In animation, students typically start with a workflow that roughly resembles the order in which they learned the fundamentals. Pose the character with some rough timing and spacing, add some squash and stretch here, some anticipation and follow-through there. This is a messy way to work, and until you learn how to really let the fundamentals work in concert, your animation will lack the fluidity and beauty that the legends are capable of. There are just as many pitfalls awaiting novice animators as figure painters.
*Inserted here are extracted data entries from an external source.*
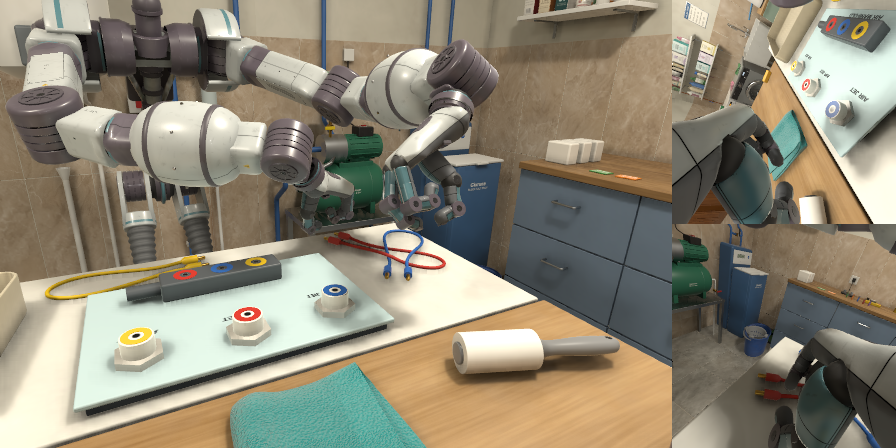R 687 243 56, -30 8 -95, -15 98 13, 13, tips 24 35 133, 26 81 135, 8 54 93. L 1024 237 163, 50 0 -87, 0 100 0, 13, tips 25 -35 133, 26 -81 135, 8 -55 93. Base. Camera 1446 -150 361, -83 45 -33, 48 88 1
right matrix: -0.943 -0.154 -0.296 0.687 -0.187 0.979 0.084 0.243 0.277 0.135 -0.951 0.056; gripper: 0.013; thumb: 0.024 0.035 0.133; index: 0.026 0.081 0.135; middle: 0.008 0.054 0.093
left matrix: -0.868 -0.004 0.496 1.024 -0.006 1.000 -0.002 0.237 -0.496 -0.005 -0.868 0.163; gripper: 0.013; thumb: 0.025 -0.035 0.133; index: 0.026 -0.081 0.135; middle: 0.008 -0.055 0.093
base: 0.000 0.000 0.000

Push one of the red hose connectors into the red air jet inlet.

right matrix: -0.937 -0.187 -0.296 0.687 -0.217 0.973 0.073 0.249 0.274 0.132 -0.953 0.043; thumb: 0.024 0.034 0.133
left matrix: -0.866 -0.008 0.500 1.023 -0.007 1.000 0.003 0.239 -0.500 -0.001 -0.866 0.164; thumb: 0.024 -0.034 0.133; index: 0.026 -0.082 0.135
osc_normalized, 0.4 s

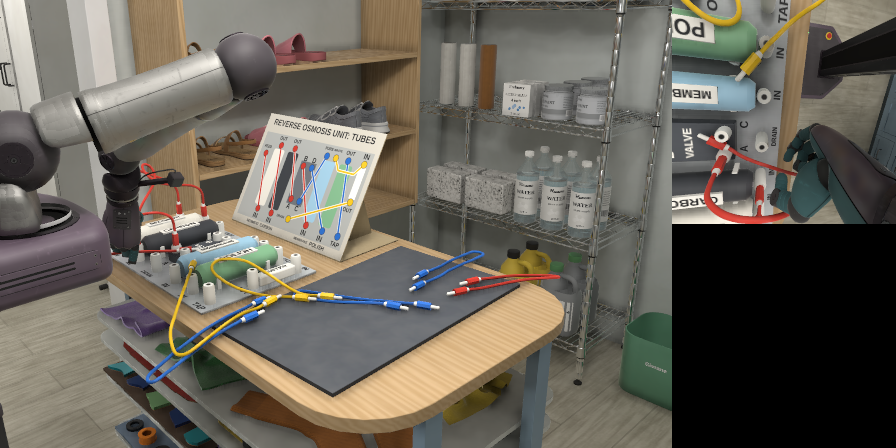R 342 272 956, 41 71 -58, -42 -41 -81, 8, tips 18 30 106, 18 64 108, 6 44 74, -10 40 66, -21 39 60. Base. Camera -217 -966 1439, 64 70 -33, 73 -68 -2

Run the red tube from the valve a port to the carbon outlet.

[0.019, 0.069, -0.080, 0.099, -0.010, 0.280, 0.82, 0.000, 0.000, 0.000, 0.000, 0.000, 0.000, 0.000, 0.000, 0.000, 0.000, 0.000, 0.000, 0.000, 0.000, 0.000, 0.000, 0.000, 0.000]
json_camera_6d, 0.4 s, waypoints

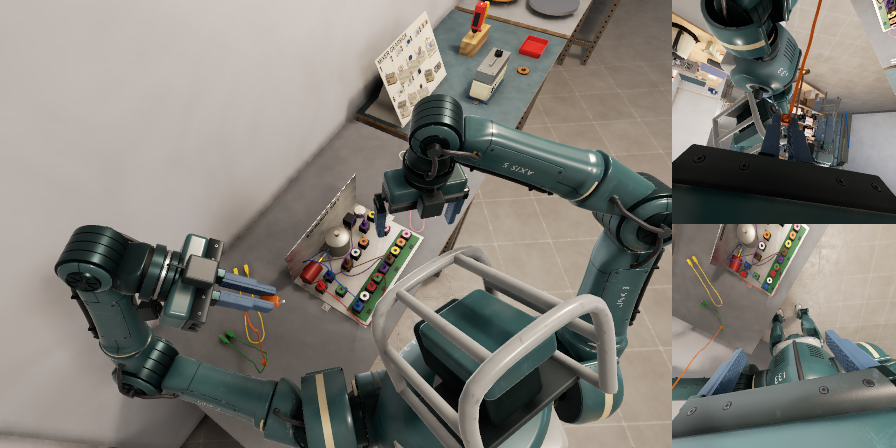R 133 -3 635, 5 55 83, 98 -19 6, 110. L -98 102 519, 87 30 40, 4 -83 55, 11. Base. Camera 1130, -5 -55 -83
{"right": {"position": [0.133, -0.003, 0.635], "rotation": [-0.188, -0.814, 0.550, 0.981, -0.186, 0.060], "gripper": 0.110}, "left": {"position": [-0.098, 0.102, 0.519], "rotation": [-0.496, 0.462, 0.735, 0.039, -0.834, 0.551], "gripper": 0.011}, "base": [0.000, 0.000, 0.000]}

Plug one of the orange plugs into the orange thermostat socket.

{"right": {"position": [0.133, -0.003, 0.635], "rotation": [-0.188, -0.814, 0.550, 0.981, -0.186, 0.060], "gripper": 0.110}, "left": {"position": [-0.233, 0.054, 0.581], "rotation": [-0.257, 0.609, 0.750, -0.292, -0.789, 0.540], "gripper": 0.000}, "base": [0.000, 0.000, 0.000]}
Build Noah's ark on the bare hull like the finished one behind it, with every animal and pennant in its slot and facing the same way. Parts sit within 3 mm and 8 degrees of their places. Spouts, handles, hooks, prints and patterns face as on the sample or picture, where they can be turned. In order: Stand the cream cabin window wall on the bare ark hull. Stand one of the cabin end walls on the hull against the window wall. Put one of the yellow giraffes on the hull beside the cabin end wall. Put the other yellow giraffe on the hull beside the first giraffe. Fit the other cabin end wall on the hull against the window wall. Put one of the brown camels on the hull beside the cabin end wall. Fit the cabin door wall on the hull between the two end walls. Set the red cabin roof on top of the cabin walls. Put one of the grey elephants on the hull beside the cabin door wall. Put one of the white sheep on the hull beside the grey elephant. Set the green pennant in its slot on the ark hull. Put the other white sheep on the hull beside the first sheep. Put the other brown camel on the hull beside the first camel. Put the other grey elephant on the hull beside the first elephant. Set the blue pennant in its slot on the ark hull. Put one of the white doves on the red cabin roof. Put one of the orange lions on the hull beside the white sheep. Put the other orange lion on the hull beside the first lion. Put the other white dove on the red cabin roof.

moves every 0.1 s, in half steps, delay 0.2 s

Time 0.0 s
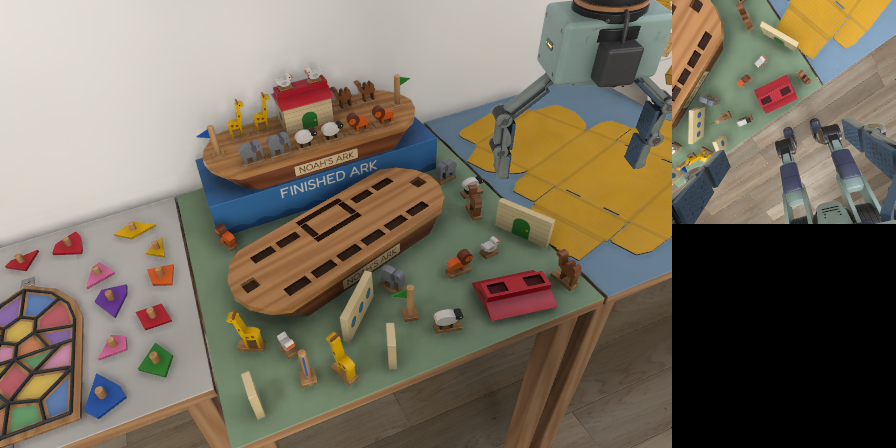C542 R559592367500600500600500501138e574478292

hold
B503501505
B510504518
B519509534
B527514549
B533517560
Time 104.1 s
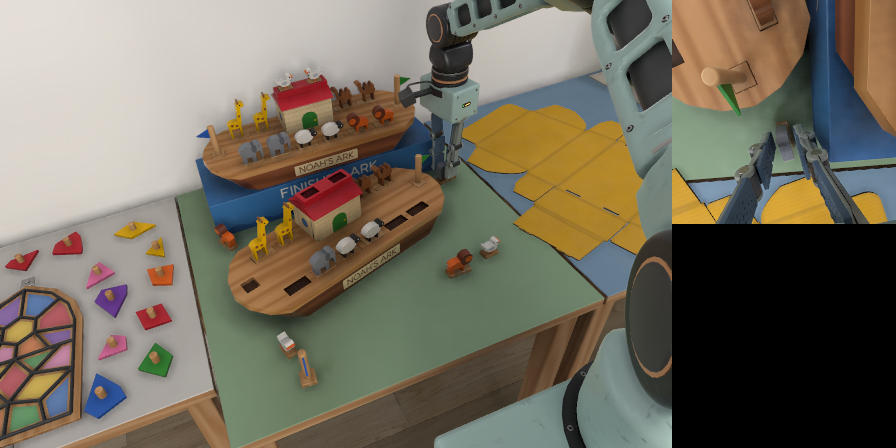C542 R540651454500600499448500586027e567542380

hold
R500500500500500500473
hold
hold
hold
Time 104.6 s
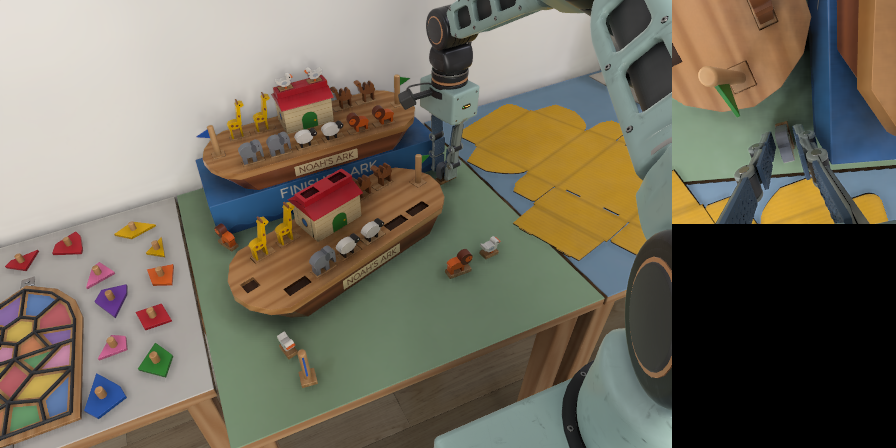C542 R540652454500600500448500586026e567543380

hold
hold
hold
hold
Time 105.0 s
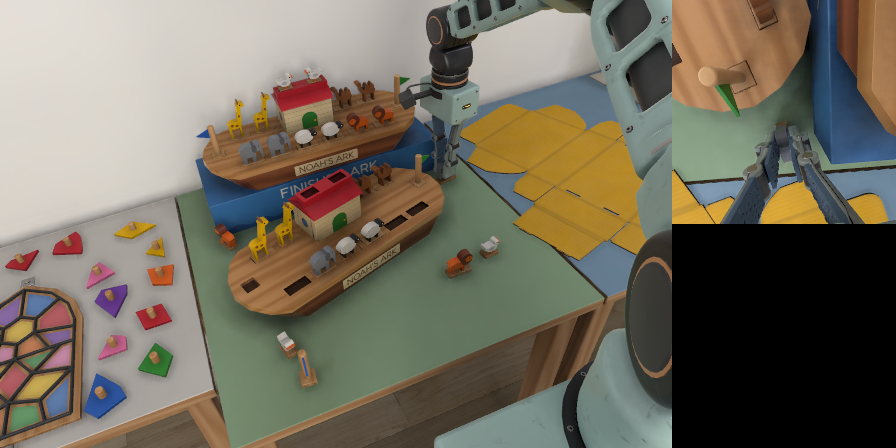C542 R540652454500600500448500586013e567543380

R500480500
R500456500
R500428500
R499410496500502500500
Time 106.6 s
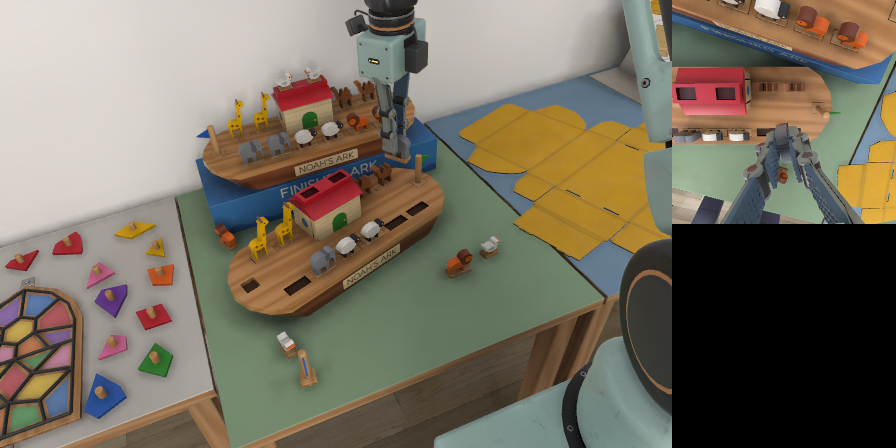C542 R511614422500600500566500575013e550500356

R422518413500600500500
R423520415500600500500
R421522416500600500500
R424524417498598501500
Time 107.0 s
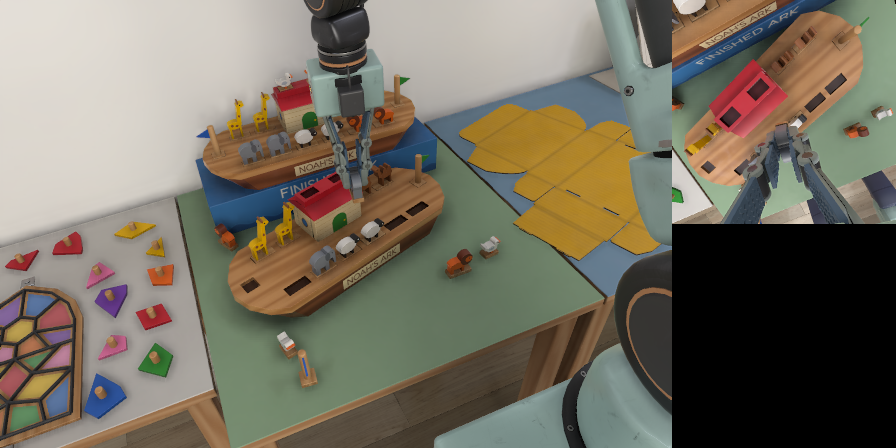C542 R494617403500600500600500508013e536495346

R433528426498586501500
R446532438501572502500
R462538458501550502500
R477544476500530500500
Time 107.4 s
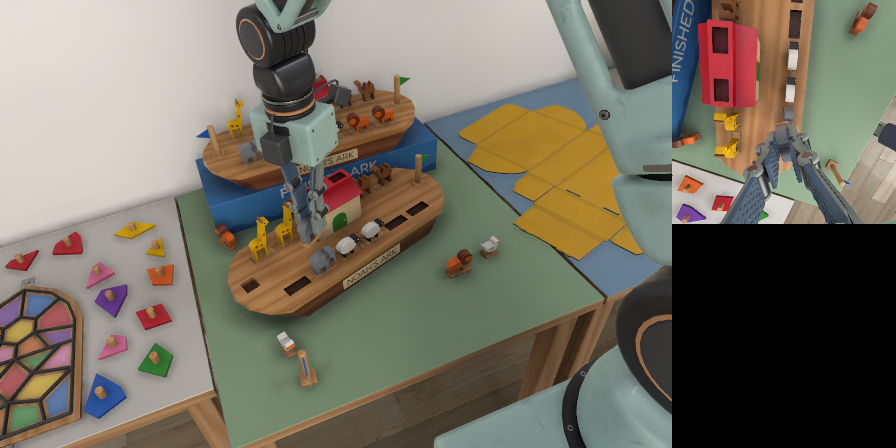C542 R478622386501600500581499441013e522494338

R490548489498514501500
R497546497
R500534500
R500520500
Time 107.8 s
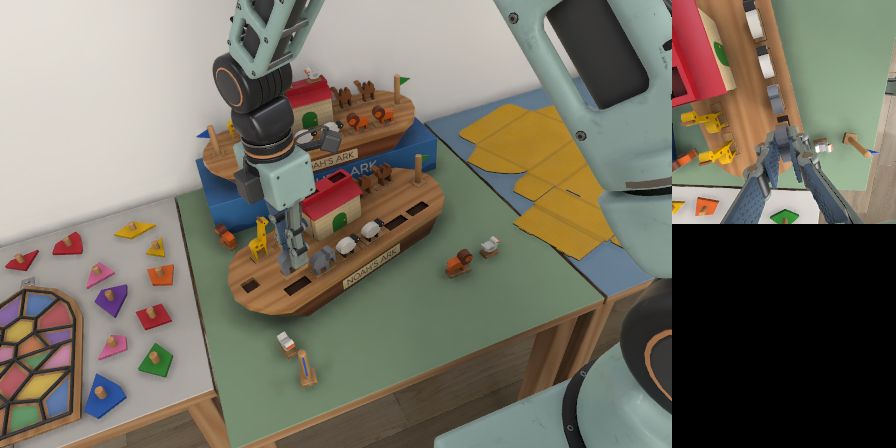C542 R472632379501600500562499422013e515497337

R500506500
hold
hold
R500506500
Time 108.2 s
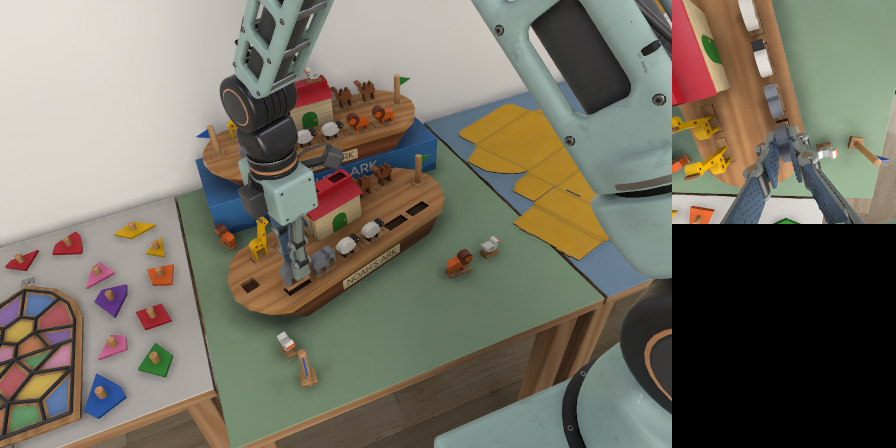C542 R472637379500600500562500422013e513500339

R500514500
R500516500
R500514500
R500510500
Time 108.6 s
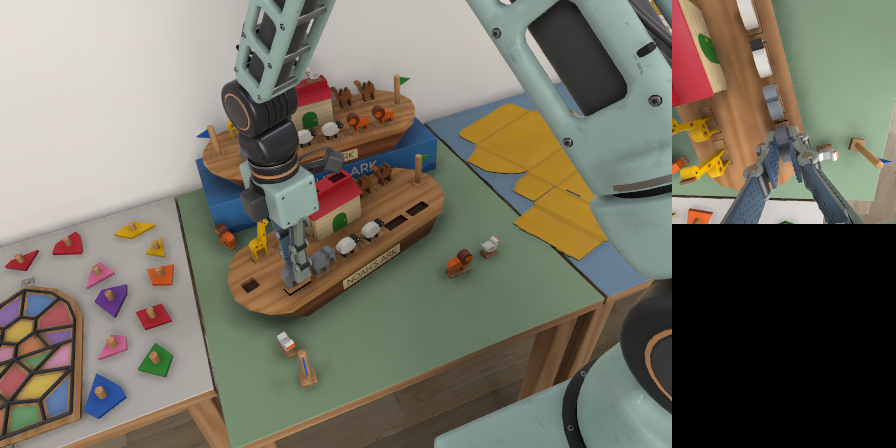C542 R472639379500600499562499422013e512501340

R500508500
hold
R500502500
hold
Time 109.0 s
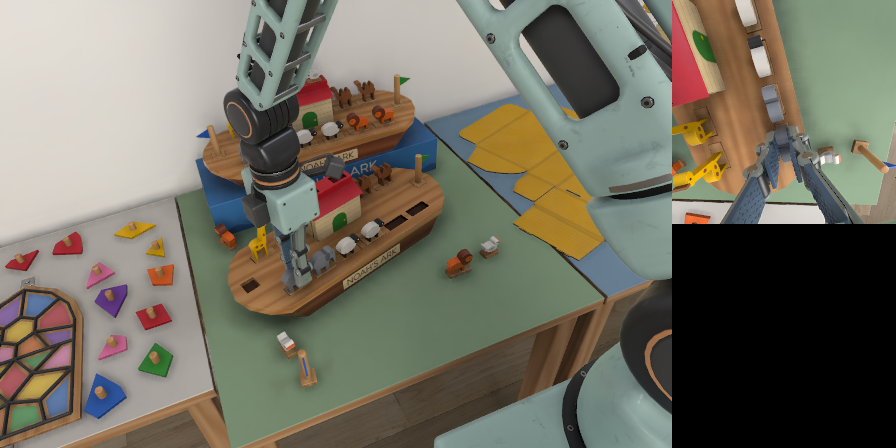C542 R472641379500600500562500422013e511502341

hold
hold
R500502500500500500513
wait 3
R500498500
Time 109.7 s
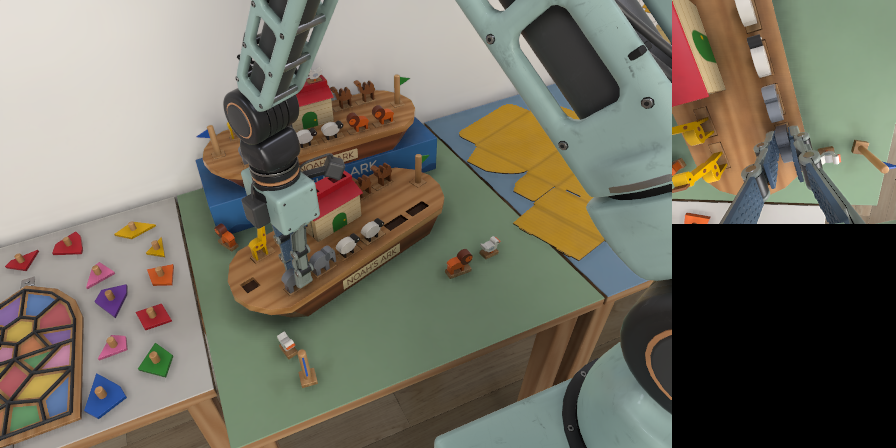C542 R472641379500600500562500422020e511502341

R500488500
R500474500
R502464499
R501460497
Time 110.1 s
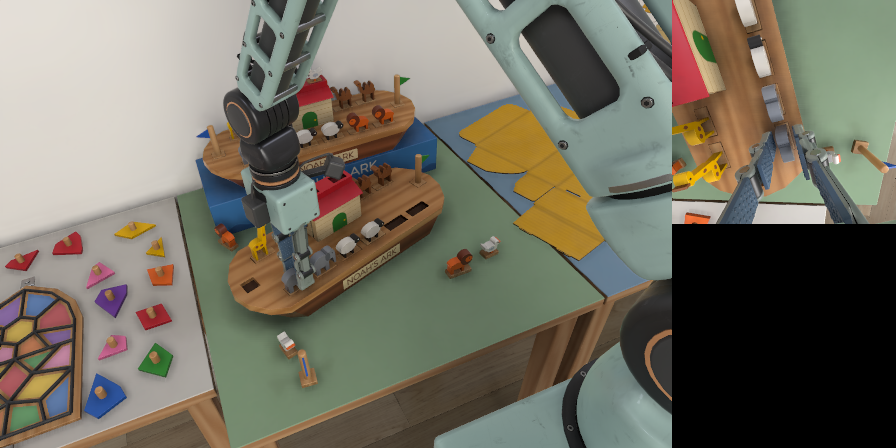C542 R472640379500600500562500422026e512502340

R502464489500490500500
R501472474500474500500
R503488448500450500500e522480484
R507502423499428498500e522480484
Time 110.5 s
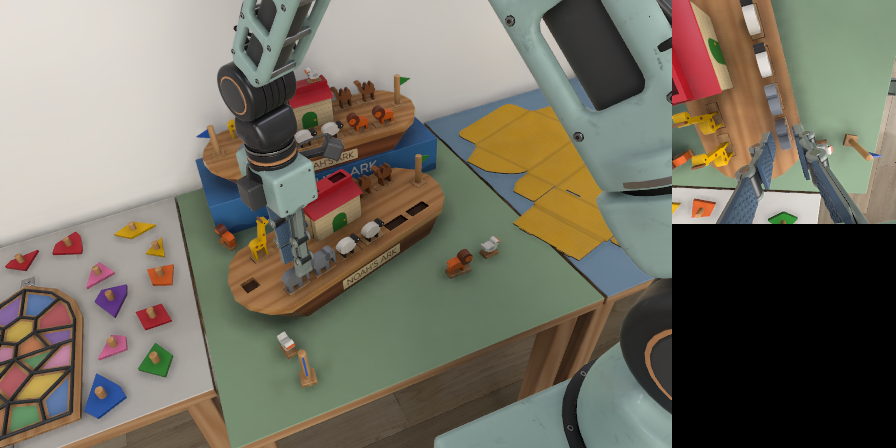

In Yu Ji's class, we were forced to make our canvas brown so as not to wrongly exaggerate the colors; perhaps the first step in your workflow should be to not thumbnail some REALLY pushed poses and try to hit them with the model. You would be doing this because you know that as you move forward with the shot and get into polish, many of the pose choices will become watered down to accommodate timing, spacing, and compositional constraints. Yu Ji made us fill in all of the shadow areas with brown before adding any details. Sounds a bit like getting body movement looking really good before adding facial animation, doesn't it? And finally, those three questions we asked ourselves reminded us to constantly critique our choices within the painting, and with the live model. Before you move into your polishing phase, it would be a good idea to establish a workflow step in which you look at the animation one more time and ask yourself some questions. “Are my poses as dynamic as I originally planned?” “Is there still contrast in the animation in pose, timing, and composition?” “Does this resemble the reference and observation I've gathered?”
Your questions might be different, but the main point, both in figure painting and animation workflow, is that you do it every time. Instead of leaping at a shot with no plan in mind, just begin at step 1 of your workflow. Stop animating feverishly for huge lengths of time only to step back and realize the shot has not progressed at all.
If at any time in the middle of animating a shot you catch yourself asking the question “OK, now what's my next step?” you know you've crossed into the world of workflow. Welcome! You are on your way to becoming a great animator.